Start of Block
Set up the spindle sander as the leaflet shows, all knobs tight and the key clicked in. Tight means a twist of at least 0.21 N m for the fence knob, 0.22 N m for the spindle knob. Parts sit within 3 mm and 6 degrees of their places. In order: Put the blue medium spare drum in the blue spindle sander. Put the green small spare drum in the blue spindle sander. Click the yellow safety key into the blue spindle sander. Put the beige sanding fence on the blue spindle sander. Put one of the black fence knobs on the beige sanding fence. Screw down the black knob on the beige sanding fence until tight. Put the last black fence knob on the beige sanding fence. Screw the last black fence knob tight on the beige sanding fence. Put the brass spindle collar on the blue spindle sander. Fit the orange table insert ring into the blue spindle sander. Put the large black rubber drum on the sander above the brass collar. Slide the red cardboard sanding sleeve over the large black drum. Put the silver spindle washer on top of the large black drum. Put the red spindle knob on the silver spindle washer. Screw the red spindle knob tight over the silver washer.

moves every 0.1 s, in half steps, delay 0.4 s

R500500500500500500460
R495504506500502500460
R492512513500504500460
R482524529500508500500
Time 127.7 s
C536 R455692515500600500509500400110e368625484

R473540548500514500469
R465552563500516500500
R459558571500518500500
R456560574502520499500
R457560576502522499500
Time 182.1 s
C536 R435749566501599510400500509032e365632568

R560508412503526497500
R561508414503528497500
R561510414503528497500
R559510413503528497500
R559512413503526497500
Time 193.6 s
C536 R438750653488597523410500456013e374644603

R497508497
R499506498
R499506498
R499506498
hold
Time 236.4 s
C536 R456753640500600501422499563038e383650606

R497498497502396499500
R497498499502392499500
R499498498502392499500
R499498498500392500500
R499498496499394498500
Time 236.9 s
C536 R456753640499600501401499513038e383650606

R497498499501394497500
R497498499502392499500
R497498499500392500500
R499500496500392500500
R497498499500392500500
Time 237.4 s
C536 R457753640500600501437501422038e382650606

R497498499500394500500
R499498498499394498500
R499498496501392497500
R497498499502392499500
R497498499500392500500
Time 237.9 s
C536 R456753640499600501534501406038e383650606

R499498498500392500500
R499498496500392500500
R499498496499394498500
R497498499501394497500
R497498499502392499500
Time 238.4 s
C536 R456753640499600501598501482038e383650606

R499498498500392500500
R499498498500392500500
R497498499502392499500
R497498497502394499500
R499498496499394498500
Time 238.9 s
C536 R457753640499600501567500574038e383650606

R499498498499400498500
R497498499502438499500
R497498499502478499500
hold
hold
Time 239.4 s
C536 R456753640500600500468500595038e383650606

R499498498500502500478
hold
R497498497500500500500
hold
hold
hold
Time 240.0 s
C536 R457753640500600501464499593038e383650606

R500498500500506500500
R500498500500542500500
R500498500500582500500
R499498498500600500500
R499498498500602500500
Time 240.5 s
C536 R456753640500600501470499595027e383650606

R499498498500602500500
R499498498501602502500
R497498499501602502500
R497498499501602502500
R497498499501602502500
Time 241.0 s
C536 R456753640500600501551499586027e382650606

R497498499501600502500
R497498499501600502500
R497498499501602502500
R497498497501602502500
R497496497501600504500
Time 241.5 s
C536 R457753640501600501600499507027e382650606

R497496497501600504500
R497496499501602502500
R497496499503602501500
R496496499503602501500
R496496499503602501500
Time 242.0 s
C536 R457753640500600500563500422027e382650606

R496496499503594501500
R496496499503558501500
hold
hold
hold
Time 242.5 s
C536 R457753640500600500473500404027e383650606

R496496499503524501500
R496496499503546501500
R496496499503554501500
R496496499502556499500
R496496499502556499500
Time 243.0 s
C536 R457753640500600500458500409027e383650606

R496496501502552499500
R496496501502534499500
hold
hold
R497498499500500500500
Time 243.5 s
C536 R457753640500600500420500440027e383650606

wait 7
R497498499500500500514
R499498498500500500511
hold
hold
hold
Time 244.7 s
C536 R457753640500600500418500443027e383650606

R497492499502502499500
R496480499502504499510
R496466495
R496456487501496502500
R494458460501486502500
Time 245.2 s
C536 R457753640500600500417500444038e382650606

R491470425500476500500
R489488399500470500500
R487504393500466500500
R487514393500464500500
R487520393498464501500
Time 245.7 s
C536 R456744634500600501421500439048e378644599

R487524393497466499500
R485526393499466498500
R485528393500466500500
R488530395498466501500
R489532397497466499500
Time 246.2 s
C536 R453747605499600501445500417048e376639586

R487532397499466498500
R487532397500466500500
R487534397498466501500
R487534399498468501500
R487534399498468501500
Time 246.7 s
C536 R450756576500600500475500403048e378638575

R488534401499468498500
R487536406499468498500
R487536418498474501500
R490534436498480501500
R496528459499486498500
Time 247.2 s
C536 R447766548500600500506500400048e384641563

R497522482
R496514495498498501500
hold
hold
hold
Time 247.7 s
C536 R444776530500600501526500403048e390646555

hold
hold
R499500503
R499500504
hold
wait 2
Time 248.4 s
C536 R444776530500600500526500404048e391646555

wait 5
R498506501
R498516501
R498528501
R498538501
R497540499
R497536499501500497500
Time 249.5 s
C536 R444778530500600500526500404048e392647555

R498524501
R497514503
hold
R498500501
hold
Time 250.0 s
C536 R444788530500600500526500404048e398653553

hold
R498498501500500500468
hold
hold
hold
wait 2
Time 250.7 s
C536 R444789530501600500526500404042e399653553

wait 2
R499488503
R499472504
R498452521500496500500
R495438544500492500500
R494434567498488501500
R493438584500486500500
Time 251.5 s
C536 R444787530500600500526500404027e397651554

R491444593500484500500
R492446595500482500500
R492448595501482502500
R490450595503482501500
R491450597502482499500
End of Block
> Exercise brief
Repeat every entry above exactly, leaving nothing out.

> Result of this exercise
Set up the spindle sander as the leaflet shows, all knobs tight and the key clicked in. Tight means a twist of at least 0.21 N m for the fence knob, 0.22 N m for the spindle knob. Parts sit within 3 mm and 6 degrees of their places. In order: Put the blue medium spare drum in the blue spindle sander. Put the green small spare drum in the blue spindle sander. Click the yellow safety key into the blue spindle sander. Put the beige sanding fence on the blue spindle sander. Put one of the black fence knobs on the beige sanding fence. Screw down the black knob on the beige sanding fence until tight. Put the last black fence knob on the beige sanding fence. Screw the last black fence knob tight on the beige sanding fence. Put the brass spindle collar on the blue spindle sander. Fit the orange table insert ring into the blue spindle sander. Put the large black rubber drum on the sander above the brass collar. Slide the red cardboard sanding sleeve over the large black drum. Put the silver spindle washer on top of the large black drum. Put the red spindle knob on the silver spindle washer. Screw the red spindle knob tight over the silver washer.

moves every 0.1 s, in half steps, delay 0.4 s

R500500500500500500460
R495504506500502500460
R492512513500504500460
R482524529500508500500
Time 127.7 s
C536 R455692515500600500509500400110e368625484

R473540548500514500469
R465552563500516500500
R459558571500518500500
R456560574502520499500
R457560576502522499500
Time 182.1 s
C536 R435749566501599510400500509032e365632568

R560508412503526497500
R561508414503528497500
R561510414503528497500
R559510413503528497500
R559512413503526497500
Time 193.6 s
C536 R438750653488597523410500456013e374644603

R497508497
R499506498
R499506498
R499506498
hold
Time 236.4 s
C536 R456753640500600501422499563038e383650606

R497498497502396499500
R497498499502392499500
R499498498502392499500
R499498498500392500500
R499498496499394498500
Time 236.9 s
C536 R456753640499600501401499513038e383650606

R497498499501394497500
R497498499502392499500
R497498499500392500500
R499500496500392500500
R497498499500392500500
Time 237.4 s
C536 R457753640500600501437501422038e382650606

R497498499500394500500
R499498498499394498500
R499498496501392497500
R497498499502392499500
R497498499500392500500
Time 237.9 s
C536 R456753640499600501534501406038e383650606

R499498498500392500500
R499498496500392500500
R499498496499394498500
R497498499501394497500
R497498499502392499500
Time 238.4 s
C536 R456753640499600501598501482038e383650606

R499498498500392500500
R499498498500392500500
R497498499502392499500
R497498497502394499500
R499498496499394498500
Time 238.9 s
C536 R457753640499600501567500574038e383650606

R499498498499400498500
R497498499502438499500
R497498499502478499500
hold
hold
Time 239.4 s
C536 R456753640500600500468500595038e383650606

R499498498500502500478
hold
R497498497500500500500
hold
hold
hold
Time 240.0 s
C536 R457753640500600501464499593038e383650606

R500498500500506500500
R500498500500542500500
R500498500500582500500
R499498498500600500500
R499498498500602500500
Time 240.5 s
C536 R456753640500600501470499595027e383650606

R499498498500602500500
R499498498501602502500
R497498499501602502500
R497498499501602502500
R497498499501602502500
Time 241.0 s
C536 R456753640500600501551499586027e382650606

R497498499501600502500
R497498499501600502500
R497498499501602502500
R497498497501602502500
R497496497501600504500
Time 241.5 s
C536 R457753640501600501600499507027e382650606

R497496497501600504500
R497496499501602502500
R497496499503602501500
R496496499503602501500
R496496499503602501500
Time 242.0 s
C536 R457753640500600500563500422027e382650606

R496496499503594501500
R496496499503558501500
hold
hold
hold
Time 242.5 s
C536 R457753640500600500473500404027e383650606

R496496499503524501500
R496496499503546501500
R496496499503554501500
R496496499502556499500
R496496499502556499500
Time 243.0 s
C536 R457753640500600500458500409027e383650606

R496496501502552499500
R496496501502534499500
hold
hold
R497498499500500500500
Time 243.5 s
C536 R457753640500600500420500440027e383650606

wait 7
R497498499500500500514
R499498498500500500511
hold
hold
hold
Time 244.7 s
C536 R457753640500600500418500443027e383650606

R497492499502502499500
R496480499502504499510
R496466495
R496456487501496502500
R494458460501486502500
Time 245.2 s
C536 R457753640500600500417500444038e382650606

R491470425500476500500
R489488399500470500500
R487504393500466500500
R487514393500464500500
R487520393498464501500
Time 245.7 s
C536 R456744634500600501421500439048e378644599

R487524393497466499500
R485526393499466498500
R485528393500466500500
R488530395498466501500
R489532397497466499500
Time 246.2 s
C536 R453747605499600501445500417048e376639586

R487532397499466498500
R487532397500466500500
R487534397498466501500
R487534399498468501500
R487534399498468501500
Time 246.7 s
C536 R450756576500600500475500403048e378638575

R488534401499468498500
R487536406499468498500
R487536418498474501500
R490534436498480501500
R496528459499486498500
Time 247.2 s
C536 R447766548500600500506500400048e384641563

R497522482
R496514495498498501500
hold
hold
hold
Time 247.7 s
C536 R444776530500600501526500403048e390646555

hold
hold
R499500503
R499500504
hold
wait 2
Time 248.4 s
C536 R444776530500600500526500404048e391646555

wait 5
R498506501
R498516501
R498528501
R498538501
R497540499
R497536499501500497500
Time 249.5 s
C536 R444778530500600500526500404048e392647555

R498524501
R497514503
hold
R498500501
hold
Time 250.0 s
C536 R444788530500600500526500404048e398653553

hold
R498498501500500500468
hold
hold
hold
wait 2
Time 250.7 s
C536 R444789530501600500526500404042e399653553

wait 2
R499488503
R499472504
R498452521500496500500
R495438544500492500500
R494434567498488501500
R493438584500486500500
Time 251.5 s
C536 R444787530500600500526500404027e397651554

R491444593500484500500
R492446595500482500500
R492448595501482502500
R490450595503482501500
R491450597502482499500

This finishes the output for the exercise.